Top /r/MachineLearning Posts, Mar 22-28: Deep Learning flaws & Security, DeepMind Publications, and Keras

Computer Vision security issues, DeepMind, statistics with Python, hacking on neural networks, and Keras, a neural network library are all topics on top of /r/MachineLearning this week.

Grant Marshall

Fooling images This week on /r/MachineLearning, we have posts ranging from computer vision security to new deep learning libraries.

1. Images that fool computer vision raise security concerns +101

This post details work done at Cornell and University of Wyoming investigating pathological cases where Deep Learning algorithms used for image recognition falsely identify common objects with high confidence. The researchers raise issues that this may cause in security moving forwards. It’s an interesting read if you like security and are interested in its intersection with computer vision and image recognition.
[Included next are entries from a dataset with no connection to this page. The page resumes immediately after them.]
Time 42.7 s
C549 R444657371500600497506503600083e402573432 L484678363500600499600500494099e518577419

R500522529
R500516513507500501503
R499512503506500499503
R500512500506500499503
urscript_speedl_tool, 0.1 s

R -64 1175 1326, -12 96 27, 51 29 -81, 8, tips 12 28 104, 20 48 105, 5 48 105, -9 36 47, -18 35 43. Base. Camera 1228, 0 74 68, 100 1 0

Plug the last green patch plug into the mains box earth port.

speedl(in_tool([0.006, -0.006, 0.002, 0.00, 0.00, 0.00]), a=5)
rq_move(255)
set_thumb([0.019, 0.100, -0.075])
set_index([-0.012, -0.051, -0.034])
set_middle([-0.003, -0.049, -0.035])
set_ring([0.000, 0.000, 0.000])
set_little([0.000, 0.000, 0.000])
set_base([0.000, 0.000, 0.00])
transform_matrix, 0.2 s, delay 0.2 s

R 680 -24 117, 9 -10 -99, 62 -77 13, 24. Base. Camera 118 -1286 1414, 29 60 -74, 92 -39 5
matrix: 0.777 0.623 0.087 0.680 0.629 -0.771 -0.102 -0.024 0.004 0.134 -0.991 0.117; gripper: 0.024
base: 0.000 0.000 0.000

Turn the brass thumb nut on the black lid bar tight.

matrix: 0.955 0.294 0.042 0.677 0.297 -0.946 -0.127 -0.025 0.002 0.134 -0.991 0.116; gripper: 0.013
2. Google DeepMind publications all in one place +84

This page includes a nice chronological list of all DeepMind related publications. It also includes the most important publications at the top. If you’ve been interested in getting a comprehensive look at the development of DeepMind, this is a good launching point.

3. Introduction to Statistics using Python +73

This guide, presented in a similar fashion to Python documentation, goes over how to conduct statistical analysis using Python. If you’ve been considering picking up Python for statistics work, this is an excellent guide.

4. Hacker's guide to Neural Networks +65

This is a hacker’s guide to neural networks, meaning that it takes a very example and code oriented approach to teaching about neural networks. It develops the topic from the basics like implementing low-level circuits and functions as code. If you like this type of approach, give this guide a read.

5. Keras: Theano-based deep learning lib, focused on fast prototyping. Supports RNNs and convnets. +62

This Github link leads to the repository for Keras, which is a minimalist and modular deep learning library. It’s based on Theano, but follows a similar mindset as Torch. If you like the idea of Torch, but want to work in the Theano/Python environment instead of Lua, this is a serious alternative to consider.